Malgré la tempête médiatique, le Ministère du Travail et de la Sécurité Sociale (MTSS) maintient un silence gênant. Ses canaux officiels continuent de promouvoir des sujets tels que le pluriemploi ou le nouveau Code du Travail, sans un mot sur les déclarations qui ont suscité une indignation généralisée.
“Mendier ne devrait pas être une destination.”
La publication de Lieter Ledesma a réussi ce que peu de fois on parvient à faire : mettre à nu la vérité sans filtres. Non pas avec des chiffres, mais avec des expériences. Avec une douleur partagée.
« Le Cubain aspire à un pays différent. Que ce rêve cesse d'être une chimère. Il ne faut pas mendier ce qui nous appartient de droit », a-t-il conclu.

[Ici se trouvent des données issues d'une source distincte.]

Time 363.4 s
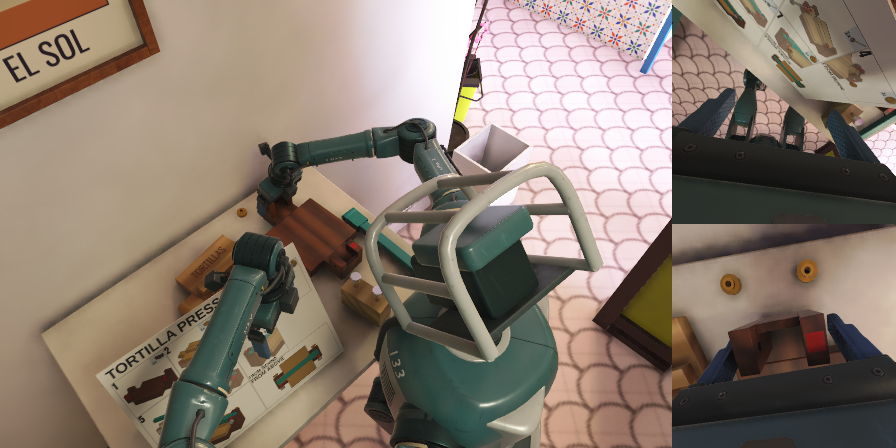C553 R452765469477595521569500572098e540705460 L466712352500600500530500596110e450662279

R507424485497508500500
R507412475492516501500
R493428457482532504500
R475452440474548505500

Dans une île où la pénurie est devenue une routine et la dignité un luxe, la mendicité ne se cache pas : elle se normalise. Et cela, comme l’a rappelé Ledesma, est peut-être la blessure la plus profonde.
Questions fréquentes sur la situation de la mendicité à Cuba
Que qu'a affirmé la ministre du Travail de Cuba à propos de la mendicité ?
La ministre du Travail et de la Sécurité Sociale de Cuba, Marta Elena Feitó Cabrera, a affirmé qu'il n'y a pas de mendiants à Cuba, mais des personnes déguisées en mendiants, suggérant qu'elles ont trouvé un moyen de vivre facilement en gagnant de l'argent sans travailler formellement. Cette déclaration a été largement critiquée pour son insensibilité et son décalage avec la réalité sociale du pays.
Comment les Cubains ont-ils réagi aux déclarations de la ministre sur les sans-abri ?
La réaction a été immédiate et frappante. Des intellectuels, artistes, journalistes et citoyens ordinaires ont exprimé leur indignation sur les réseaux sociaux, qualifiant les paroles de la ministre d'offense envers les plus vulnérables et de déni de la pauvreté extrême sur l'île.
Quelle position Miguel Díaz-Canel a-t-il adoptée face aux déclarations de la ministre Feitó ?
Miguel Díaz-Canel s'est est distancié des déclarations de la ministre, en reconnaissant l'existence de personnes sans-abri et en critiquant les jugements superficiels sur le sujet. Cependant, sa réponse a été perçue par beaucoup comme ambiguë et évasive, sans condamner ouvertement la ministre.
Quelle est la situation de la pauvreté à Cuba selon des rapports récents ?
L'Observatoire cubain des droits de l'homme estime que 89 % des foyers cubains vivent dans une situation de pauvreté extrême. De plus, des études indépendantes et des reportages visuels contredisent les affirmations officielles, montrant une réalité d'indigence et de pauvreté que le gouvernement tente de dissimuler.